Userspace code interacts with kernel objects via system calls, and almost exclusively via Handles. In userspace, a Handle is represented as 32bit integer (type zx_handle_t). When syscalls are executed, the kernel checks that Handle parameters refer to an actual handle that exists within the calling process's handle table. The kernel further checks that the Handle is of the correct type (passing a Thread Handle to a syscall requiring an event handle will result in an error), and that the Handle has the required Rights for the requested operation.

System calls fall into three broad categories, from an access standpoint:

  1. Calls that have no limitations, of which there are only a very few, for example zx_clock_get_monotonic() and zx_nanosleep() may be called by any thread.
  2. Calls that take a Handle as the first parameter, denoting the Object they act upon, which are the vast majority, for example zx_channel_write() and zx_port_queue().
  3. Calls that create new Objects but do not take a Handle, such as zx_event_create() and zx_channel_create(). Access to these (and limitations upon them) is controlled by the Job in which the calling Process is contained.

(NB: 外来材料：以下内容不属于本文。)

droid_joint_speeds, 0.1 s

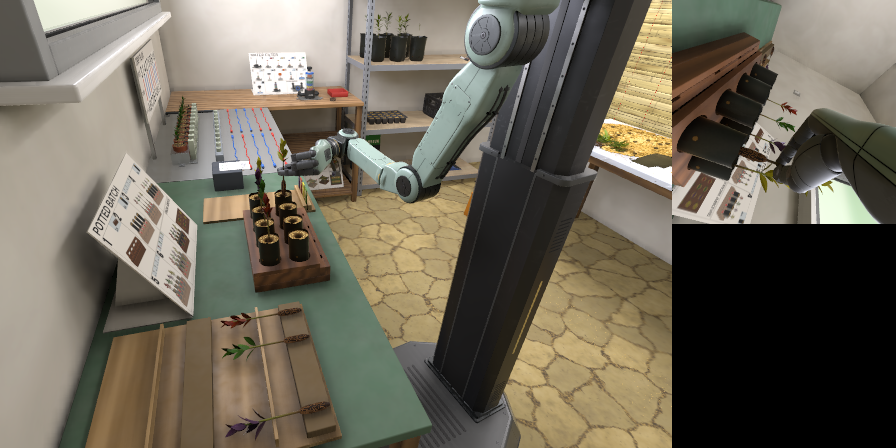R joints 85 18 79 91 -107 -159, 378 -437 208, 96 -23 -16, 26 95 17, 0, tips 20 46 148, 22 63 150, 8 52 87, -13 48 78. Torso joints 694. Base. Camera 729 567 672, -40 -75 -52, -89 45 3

System calls are provided by libzircon.so, which is a “virtual” shared library that the Zircon kernel provides to userspace, better known as the virtual Dynamic Shared Object or vDSO. They are C ELF ABI functions of the form zx_noun_verb() or zx_noun_verb_direct-object().

The system calls are defined in a customized form of FIDL in //zircon/vdso. Those definitions are first processed by fidlc, and then by kazoo, which takes the IR representation from fidlc and outputs various formats that are used as glue in the VDSO, kernel, etc.

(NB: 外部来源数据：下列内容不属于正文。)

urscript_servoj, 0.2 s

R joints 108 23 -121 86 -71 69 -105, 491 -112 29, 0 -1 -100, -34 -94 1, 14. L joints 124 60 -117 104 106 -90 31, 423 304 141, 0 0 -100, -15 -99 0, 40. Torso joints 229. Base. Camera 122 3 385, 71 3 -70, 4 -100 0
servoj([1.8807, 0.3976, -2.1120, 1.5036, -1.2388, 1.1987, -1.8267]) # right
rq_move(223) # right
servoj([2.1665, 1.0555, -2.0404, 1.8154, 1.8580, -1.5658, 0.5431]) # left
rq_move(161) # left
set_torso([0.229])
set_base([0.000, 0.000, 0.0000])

Userspace 代码通过 system call 与 Kernel Object 进行交互, 且几乎完全都是通过 Handle 完成交互。在 userspace 中,Handle 定义为 32位整形(zx_handle_t)。当 system call 执行时, kernel 会检查 Handle 参数所引用的真实的 handle,该真实的 handle 是存在于该调用 process 的 handle 表中。 Kernel 会进一步检查该 Handle 类型是否正确(若向本该要求 event handle 的 system call 传递一个 Thread Handle 则会报错),以及是否拥有完成该次请求操作所需的权限。

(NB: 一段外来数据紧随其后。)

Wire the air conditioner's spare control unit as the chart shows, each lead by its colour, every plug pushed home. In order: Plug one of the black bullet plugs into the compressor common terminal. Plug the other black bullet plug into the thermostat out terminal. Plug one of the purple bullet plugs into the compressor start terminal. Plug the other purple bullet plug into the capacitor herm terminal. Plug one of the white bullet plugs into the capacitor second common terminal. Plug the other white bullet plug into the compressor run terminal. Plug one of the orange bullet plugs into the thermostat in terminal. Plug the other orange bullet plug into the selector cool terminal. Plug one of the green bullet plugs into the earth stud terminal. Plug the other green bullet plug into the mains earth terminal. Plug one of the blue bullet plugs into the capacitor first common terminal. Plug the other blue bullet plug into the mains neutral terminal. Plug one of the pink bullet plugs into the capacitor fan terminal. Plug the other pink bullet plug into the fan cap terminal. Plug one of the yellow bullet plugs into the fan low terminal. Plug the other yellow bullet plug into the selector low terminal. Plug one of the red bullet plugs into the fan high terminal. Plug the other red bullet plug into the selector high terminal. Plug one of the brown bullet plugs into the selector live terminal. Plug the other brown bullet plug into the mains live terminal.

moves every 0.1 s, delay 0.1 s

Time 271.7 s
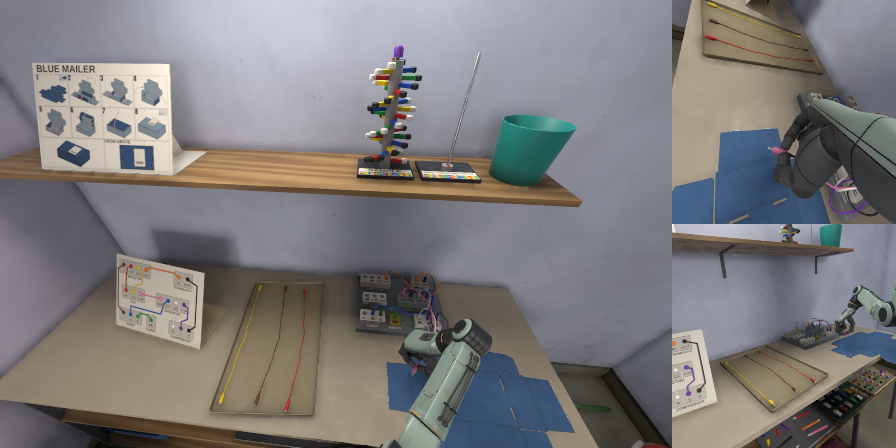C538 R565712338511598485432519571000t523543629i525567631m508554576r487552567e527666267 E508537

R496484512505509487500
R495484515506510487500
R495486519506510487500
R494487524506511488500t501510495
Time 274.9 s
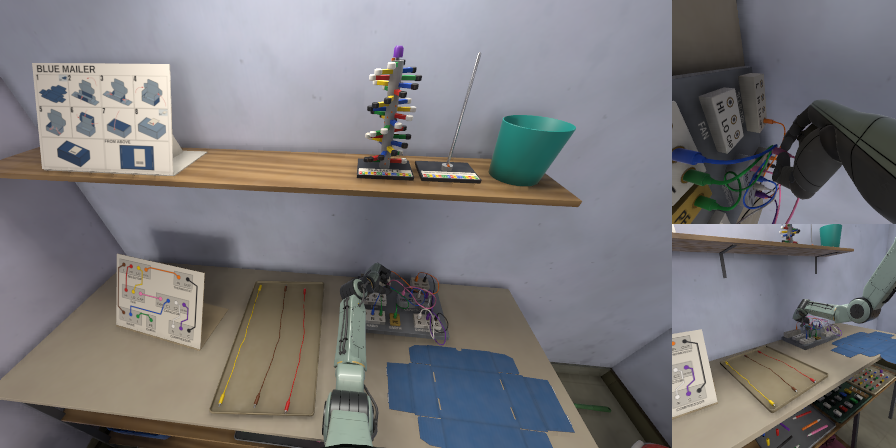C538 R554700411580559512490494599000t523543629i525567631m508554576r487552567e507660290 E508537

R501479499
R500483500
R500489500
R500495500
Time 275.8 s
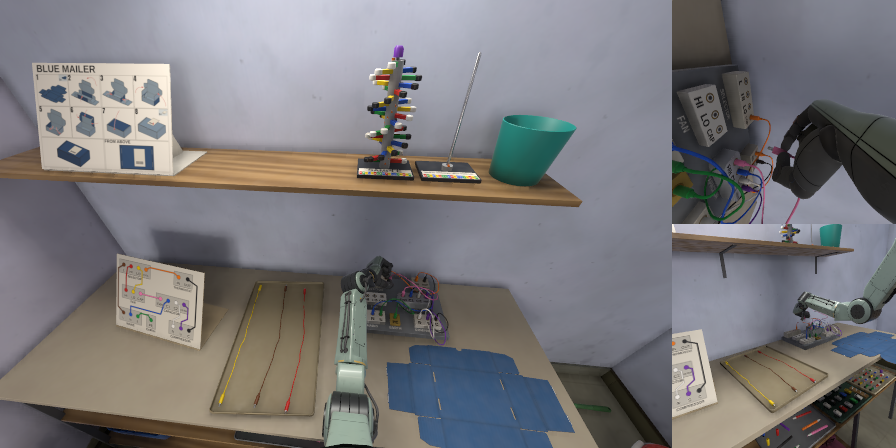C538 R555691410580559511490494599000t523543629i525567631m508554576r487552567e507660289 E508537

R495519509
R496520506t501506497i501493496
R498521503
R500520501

从访问方式的角度来区分,system call 可以大致分为3种类型:

  1. 无任何限制:仅有很少一部分调用是属于此类。例如 zx_clock_get_monotonic( ) 和 zx_nanosleep( ) 可以被任意 thread 调用。
  2. 使用 Handle 作为第一个参数:意味着此次调用作用与该 Object 上。绝大部分调用都属于该类。例如 zx_channel_write( ) 和 zx_port_queue( )。
  3. 创建一个新的 Object 但并不使用 Handle:例如 zx_event_create( ) 和 zx_channel_create( )。访问这些调用(以及对其的限制)是由被包含在调用 Process 中的 Job 控制。

【注:3 中的后半句不太明白具体意思 TODO 】

System call 由 libzircon.so 提供实现,这是一个由 Zircon 提供给 userspace 的 “virtual” shared library ,更广为人知的名称是 virtual Dynamic Shared Object (vDSO)。 它们是C ELF ABI 函数,函数名格式为 zx_noun_verb( ) 或 zx_noun_verb_direct-object( )。

【注:函数命名格式是以 “zx" 开头,后接 “名词(noun)” + “动词(verb)” + “对象(direct-object)”, 例如上面的 zx_event_create,event是名词,create为动词】

System call 以 FIDL 自定义格式定义在 zircon/vdso 目录中。这些定义先由 fidlc 进行处理生成的 IR 表现形式,然后再将 IR 交由 kazoo 处理,以各种 format 的输出,在 vDSO ,kernel等中充当粘合剂。

【注:FIDL(Fuchsia Interface Definition Language)。充当粘合剂的意思应该是指 system call 在 vDSO、kernel 中进行信息、数据传递】

Handles与权限 | Handles and Rights

Objects may have multiple Handles (in one or more Processes) that refer to them.

For almost all Objects, when the last open Handle that refers to an Object is closed, the Object is either destroyed, or put into a final state that may not be undone.

Handles may be moved from one Process to another by writing them into a Channel (using zx_channel_write()), or by using zx_process_start() to pass a Handle as the argument of the first thread in a new Process.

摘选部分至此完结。